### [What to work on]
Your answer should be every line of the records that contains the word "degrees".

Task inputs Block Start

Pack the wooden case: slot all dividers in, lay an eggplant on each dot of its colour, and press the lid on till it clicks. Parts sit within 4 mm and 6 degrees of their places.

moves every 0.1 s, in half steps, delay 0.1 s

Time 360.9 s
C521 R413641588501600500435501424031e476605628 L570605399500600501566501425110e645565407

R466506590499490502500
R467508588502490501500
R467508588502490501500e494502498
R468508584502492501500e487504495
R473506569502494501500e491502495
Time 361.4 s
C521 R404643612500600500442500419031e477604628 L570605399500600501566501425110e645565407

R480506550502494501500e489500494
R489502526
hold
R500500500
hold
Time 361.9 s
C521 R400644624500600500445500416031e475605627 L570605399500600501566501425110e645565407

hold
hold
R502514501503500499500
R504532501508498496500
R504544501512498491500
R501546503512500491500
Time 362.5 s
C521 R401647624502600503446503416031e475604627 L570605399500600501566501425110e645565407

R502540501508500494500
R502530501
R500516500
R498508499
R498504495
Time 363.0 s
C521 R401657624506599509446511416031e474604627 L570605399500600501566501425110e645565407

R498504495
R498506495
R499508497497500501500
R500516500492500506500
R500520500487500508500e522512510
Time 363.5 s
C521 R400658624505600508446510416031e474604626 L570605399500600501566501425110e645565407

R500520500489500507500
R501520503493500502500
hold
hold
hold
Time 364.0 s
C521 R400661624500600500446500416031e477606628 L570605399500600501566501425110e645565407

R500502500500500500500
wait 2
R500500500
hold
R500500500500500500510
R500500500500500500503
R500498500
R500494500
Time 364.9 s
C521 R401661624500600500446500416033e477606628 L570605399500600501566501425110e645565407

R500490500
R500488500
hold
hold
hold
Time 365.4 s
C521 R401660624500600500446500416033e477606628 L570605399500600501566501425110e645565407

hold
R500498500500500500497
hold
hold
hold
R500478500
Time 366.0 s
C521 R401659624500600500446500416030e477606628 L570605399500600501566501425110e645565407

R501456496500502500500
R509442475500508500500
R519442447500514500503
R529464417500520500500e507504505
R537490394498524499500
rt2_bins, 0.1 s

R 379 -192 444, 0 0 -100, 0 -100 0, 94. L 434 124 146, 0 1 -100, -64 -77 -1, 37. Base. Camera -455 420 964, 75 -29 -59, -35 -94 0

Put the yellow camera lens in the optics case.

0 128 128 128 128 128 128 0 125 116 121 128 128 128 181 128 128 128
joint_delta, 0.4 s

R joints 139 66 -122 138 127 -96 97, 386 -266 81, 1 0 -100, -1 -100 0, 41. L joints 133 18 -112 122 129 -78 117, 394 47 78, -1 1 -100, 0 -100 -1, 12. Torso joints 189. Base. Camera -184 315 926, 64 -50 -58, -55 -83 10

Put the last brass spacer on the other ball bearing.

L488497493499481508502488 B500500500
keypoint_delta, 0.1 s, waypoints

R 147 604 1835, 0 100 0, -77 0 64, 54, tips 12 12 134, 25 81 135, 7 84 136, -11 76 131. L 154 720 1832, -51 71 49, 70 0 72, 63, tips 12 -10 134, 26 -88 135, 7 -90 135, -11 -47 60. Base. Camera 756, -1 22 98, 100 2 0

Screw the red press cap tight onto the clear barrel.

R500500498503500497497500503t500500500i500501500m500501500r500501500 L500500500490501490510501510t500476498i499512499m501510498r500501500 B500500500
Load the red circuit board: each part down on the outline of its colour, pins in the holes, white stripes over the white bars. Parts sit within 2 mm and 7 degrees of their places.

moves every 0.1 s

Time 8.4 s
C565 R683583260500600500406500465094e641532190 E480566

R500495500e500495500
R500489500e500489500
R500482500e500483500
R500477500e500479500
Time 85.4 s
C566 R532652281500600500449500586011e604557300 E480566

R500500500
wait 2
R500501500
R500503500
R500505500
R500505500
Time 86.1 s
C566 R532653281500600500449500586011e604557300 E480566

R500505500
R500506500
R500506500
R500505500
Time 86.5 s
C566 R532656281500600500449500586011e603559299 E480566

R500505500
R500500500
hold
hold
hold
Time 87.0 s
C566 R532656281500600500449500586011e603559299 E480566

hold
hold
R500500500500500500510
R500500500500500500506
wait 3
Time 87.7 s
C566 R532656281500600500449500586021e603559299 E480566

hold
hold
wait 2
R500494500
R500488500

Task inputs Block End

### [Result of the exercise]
Pack the wooden case: slot all dividers in, lay an eggplant on each dot of its colour, and press the lid on till it clicks. Parts sit within 4 mm and 6 degrees of their places.
Load the red circuit board: each part down on the outline of its colour, pins in the holes, white stripes over the white bars. Parts sit within 2 mm and 7 degrees of their places.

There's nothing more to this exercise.